Benzo(a)pyrene (BaP) is a mutagenic and carcinogenic environmental contaminant. Metabolic activation of BaP is required for it to exert its mutagenic effects. Metabolism occurs via BaP interaction with the aryl hydrocarbon receptor (AHR) resulting in induction of phase 1 enzymes. Exposure to BaP is expected to cause differential regulation of AHR-responsive genes as well as pathways responding to DNA damage induced by its metabolites. MicroRNAs (miRNAs) are short non-coding molecules that control mRNA levels and protein translation. MiRNA regulation may also be affected by chemical insult. Here we investigate the correlation between hepatic mRNA and miRNA response to BaP in vivo. Mature male mice were orally exposed to 3 daily doses of 150mg/kg BaP. DNA microarrays were used to profile gene and miRNA expression in the liver 4 and 24h following the final dose.
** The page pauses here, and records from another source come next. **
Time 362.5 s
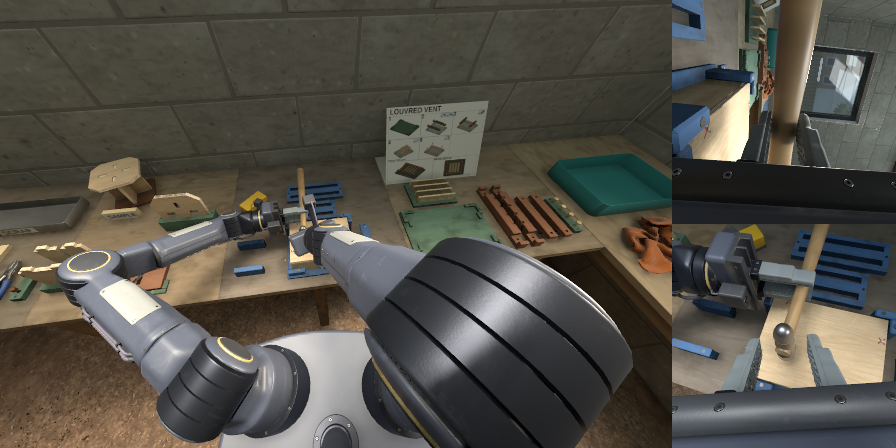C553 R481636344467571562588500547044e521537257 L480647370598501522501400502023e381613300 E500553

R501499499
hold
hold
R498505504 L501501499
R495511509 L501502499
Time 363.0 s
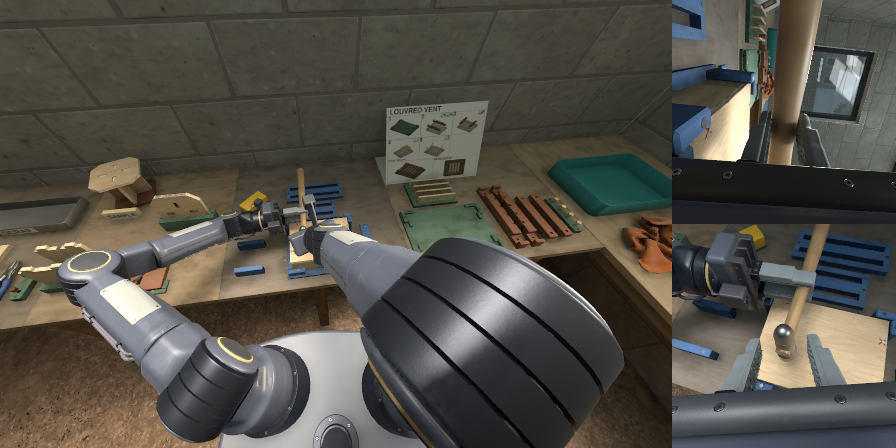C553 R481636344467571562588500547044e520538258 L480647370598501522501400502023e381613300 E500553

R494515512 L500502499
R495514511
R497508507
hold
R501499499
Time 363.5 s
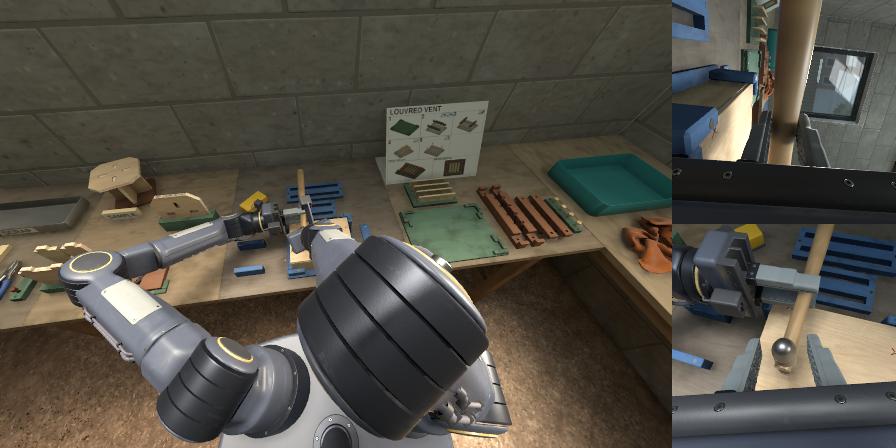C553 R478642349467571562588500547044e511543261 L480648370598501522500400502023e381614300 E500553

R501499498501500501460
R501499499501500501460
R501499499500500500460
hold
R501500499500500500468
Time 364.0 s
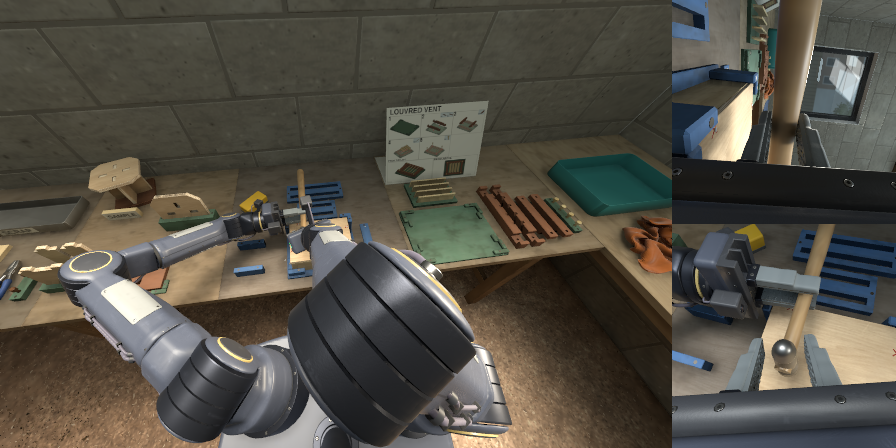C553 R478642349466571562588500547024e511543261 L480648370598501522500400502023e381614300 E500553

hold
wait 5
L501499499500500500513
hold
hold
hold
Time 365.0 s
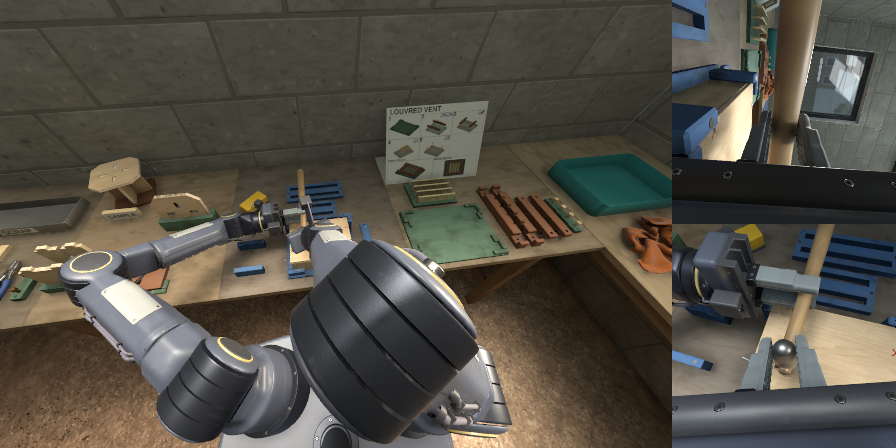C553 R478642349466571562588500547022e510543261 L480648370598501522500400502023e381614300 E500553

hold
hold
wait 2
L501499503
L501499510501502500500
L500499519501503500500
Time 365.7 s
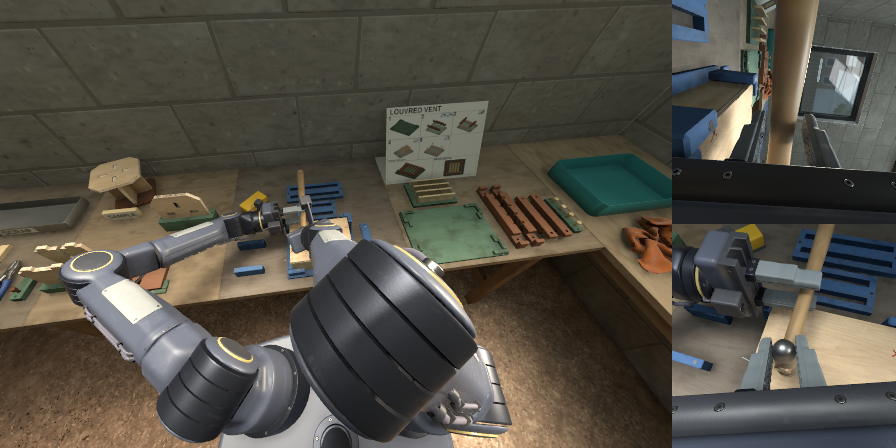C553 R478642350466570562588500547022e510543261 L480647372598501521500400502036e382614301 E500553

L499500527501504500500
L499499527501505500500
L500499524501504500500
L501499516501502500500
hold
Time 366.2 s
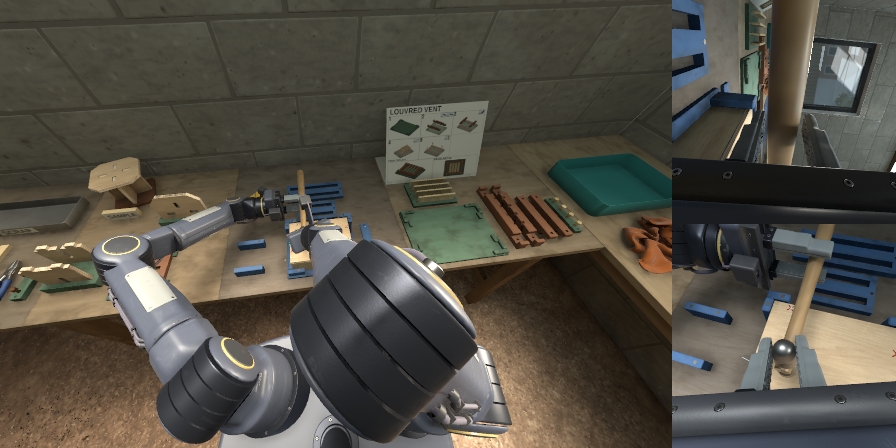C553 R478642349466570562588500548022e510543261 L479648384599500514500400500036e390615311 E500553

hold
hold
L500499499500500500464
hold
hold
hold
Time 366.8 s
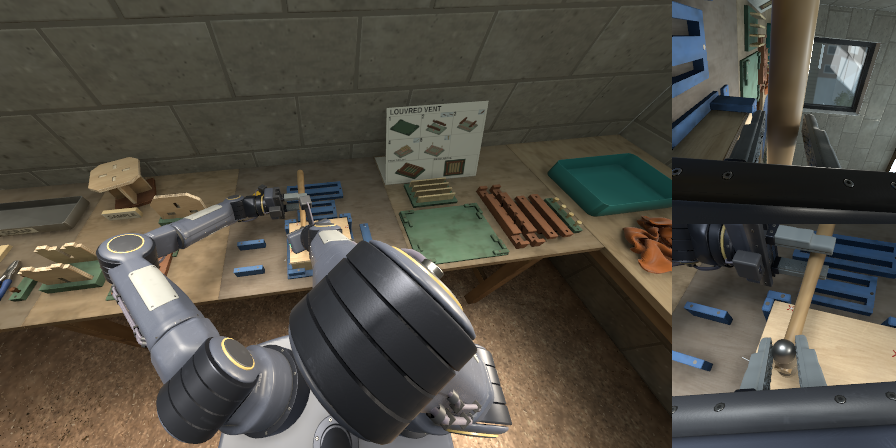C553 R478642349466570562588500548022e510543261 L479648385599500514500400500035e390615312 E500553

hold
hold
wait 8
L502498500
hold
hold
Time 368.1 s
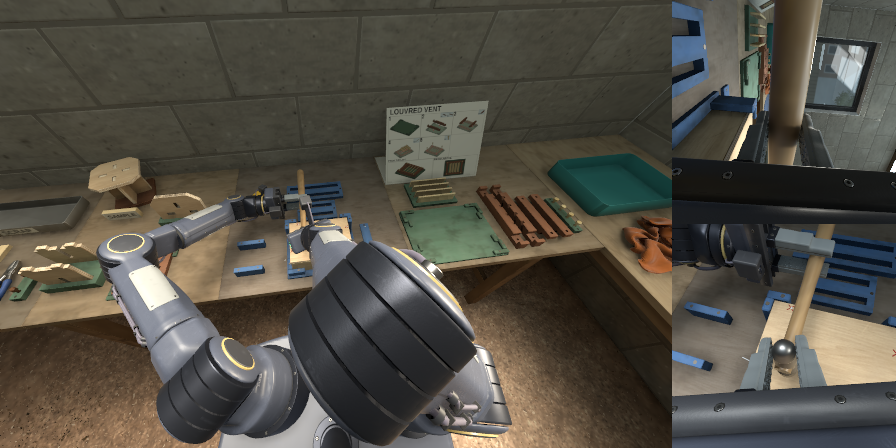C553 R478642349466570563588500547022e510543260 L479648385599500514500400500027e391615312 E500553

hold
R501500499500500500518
Despite widespread changes in gene expression (>400 genes) in pathways consistent with the known effects of BaP, we found no changes in miRNA. This was confirmed on two microarray platforms and by qRT-PCR. Analysis of positive controls (2 distinct reference pools) indicated that the Agilent technology could identify differences in miRNA. The effects of sample storage at -80°C were also compared. We found little effect of prolonged freezing on the technical correlation between samples or on differential expression. Our results are consistent with the lack of response of miRNA in rodent liver to dioxin, another potent AHR-agonist. We conclude that hepatic miRNA in vivo is not directly responsive to BaP exposure.
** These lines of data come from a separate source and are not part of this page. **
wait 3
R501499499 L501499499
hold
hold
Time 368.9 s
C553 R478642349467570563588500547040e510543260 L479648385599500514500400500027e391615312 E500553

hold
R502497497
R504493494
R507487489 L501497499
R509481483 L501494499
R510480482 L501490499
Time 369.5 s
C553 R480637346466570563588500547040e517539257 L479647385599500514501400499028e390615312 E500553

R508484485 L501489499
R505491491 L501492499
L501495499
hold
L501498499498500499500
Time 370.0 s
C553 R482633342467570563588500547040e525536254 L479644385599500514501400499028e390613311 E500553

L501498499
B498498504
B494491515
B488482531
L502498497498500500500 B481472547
Pulmonary gene and microRNA expression changes in mice exposed to benzo(a)pyrene by oral gavage.

Exposure to the environmental mutagen benzo(a)pyrene (BaP) alters the expression of AHR-responsive genes as well as genes involved in other pathways. We recently reported that exposure of adult mice to BaP resulted in a robust transcriptome response in the liver, but this was accompanied by a complete lack of change in microRNA (miRNA) expression. Since BaP exposure does not result in hepatocarcinogenicity, but does cause lung cancer, in the present study we examine the pulmonary mRNA and miRNA responses to BaP in the same mice. Adult male B6C3F1 mice were exposed to 150 and 300 mg/kg BaP by oral gavage for three consecutive days and sacrificed 4h after the last exposure. Serum clinical chemistry was performed for both the doses to assess the general toxicity of BaP; a modest decrease in serum inorganic phosphorous was observed at both the doses. A small decrease in serum glucose following 150 mg/kg and alkaline phosphatase following 300 mg/kg BaP was observed. BaP-DNA adduct levels in whole lung and liver tissues were assessed by (32)P post labelling and similar dose dependent increases were observed for lung and liver. Using DNA microarrays, pulmonary mRNA and miRNA expressions were analysed. Over 1000 genes were statistically differentially expressed (p<0.05). The perturbed pathways included oxidative stress, xenobiotic metabolism, cell proliferation, cell cycle, B and T-cell receptor signalling and primary immunodeficiency signalling pathways. Analysis of miRNA profiles revealed downregulation of miR-150, miR-142-5p, miR-122 and upregulation of miR-34c, miR-34b-5p and miR-29b. These miRNAs are involved in the biological processes, immune response, cell proliferation and cell cycle, which are the main pathways affected at the mRNA level. Thus, miRNAs are more responsive to BaP in lungs than in liver, and are likely to be involved in the regulation of the pulmonary responses to BaP exposure.